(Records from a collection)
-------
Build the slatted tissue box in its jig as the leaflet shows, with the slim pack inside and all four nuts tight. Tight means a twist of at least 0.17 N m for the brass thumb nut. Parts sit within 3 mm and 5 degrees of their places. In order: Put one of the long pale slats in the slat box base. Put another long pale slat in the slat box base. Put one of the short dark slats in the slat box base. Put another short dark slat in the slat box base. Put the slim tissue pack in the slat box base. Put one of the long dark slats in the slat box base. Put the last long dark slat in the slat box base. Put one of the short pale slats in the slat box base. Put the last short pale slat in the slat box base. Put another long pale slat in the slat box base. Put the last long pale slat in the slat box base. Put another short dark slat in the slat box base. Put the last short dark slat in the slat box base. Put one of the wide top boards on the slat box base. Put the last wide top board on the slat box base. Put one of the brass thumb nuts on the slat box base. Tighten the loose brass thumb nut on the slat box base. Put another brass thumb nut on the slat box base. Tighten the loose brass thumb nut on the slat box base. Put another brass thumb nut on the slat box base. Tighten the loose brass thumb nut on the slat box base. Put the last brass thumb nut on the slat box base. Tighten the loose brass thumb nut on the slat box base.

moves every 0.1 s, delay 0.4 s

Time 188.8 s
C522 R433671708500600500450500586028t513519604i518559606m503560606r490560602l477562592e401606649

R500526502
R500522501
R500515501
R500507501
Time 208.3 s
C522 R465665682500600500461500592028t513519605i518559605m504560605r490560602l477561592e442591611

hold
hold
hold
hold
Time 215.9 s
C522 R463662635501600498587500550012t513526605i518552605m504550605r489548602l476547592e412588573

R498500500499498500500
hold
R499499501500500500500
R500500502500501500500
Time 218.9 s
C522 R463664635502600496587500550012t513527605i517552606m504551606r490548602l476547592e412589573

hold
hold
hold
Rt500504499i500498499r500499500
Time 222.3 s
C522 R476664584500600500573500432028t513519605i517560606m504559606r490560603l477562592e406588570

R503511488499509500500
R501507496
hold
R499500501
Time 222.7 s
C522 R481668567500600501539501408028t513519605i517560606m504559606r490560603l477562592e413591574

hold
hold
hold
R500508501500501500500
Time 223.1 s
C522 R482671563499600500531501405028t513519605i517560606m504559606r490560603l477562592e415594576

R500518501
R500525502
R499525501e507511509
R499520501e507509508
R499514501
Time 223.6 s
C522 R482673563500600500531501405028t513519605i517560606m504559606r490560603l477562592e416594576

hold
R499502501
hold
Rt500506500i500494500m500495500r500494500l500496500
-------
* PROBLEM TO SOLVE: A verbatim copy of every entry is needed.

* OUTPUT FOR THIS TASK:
Build the slatted tissue box in its jig as the leaflet shows, with the slim pack inside and all four nuts tight. Tight means a twist of at least 0.17 N m for the brass thumb nut. Parts sit within 3 mm and 5 degrees of their places. In order: Put one of the long pale slats in the slat box base. Put another long pale slat in the slat box base. Put one of the short dark slats in the slat box base. Put another short dark slat in the slat box base. Put the slim tissue pack in the slat box base. Put one of the long dark slats in the slat box base. Put the last long dark slat in the slat box base. Put one of the short pale slats in the slat box base. Put the last short pale slat in the slat box base. Put another long pale slat in the slat box base. Put the last long pale slat in the slat box base. Put another short dark slat in the slat box base. Put the last short dark slat in the slat box base. Put one of the wide top boards on the slat box base. Put the last wide top board on the slat box base. Put one of the brass thumb nuts on the slat box base. Tighten the loose brass thumb nut on the slat box base. Put another brass thumb nut on the slat box base. Tighten the loose brass thumb nut on the slat box base. Put another brass thumb nut on the slat box base. Tighten the loose brass thumb nut on the slat box base. Put the last brass thumb nut on the slat box base. Tighten the loose brass thumb nut on the slat box base.

moves every 0.1 s, delay 0.4 s

Time 188.8 s
C522 R433671708500600500450500586028t513519604i518559606m503560606r490560602l477562592e401606649

R500526502
R500522501
R500515501
R500507501
Time 208.3 s
C522 R465665682500600500461500592028t513519605i518559605m504560605r490560602l477561592e442591611

hold
hold
hold
hold
Time 215.9 s
C522 R463662635501600498587500550012t513526605i518552605m504550605r489548602l476547592e412588573

R498500500499498500500
hold
R499499501500500500500
R500500502500501500500
Time 218.9 s
C522 R463664635502600496587500550012t513527605i517552606m504551606r490548602l476547592e412589573

hold
hold
hold
Rt500504499i500498499r500499500
Time 222.3 s
C522 R476664584500600500573500432028t513519605i517560606m504559606r490560603l477562592e406588570

R503511488499509500500
R501507496
hold
R499500501
Time 222.7 s
C522 R481668567500600501539501408028t513519605i517560606m504559606r490560603l477562592e413591574

hold
hold
hold
R500508501500501500500
Time 223.1 s
C522 R482671563499600500531501405028t513519605i517560606m504559606r490560603l477562592e415594576

R500518501
R500525502
R499525501e507511509
R499520501e507509508
R499514501
Time 223.6 s
C522 R482673563500600500531501405028t513519605i517560606m504559606r490560603l477562592e416594576

hold
R499502501
hold
Rt500506500i500494500m500495500r500494500l500496500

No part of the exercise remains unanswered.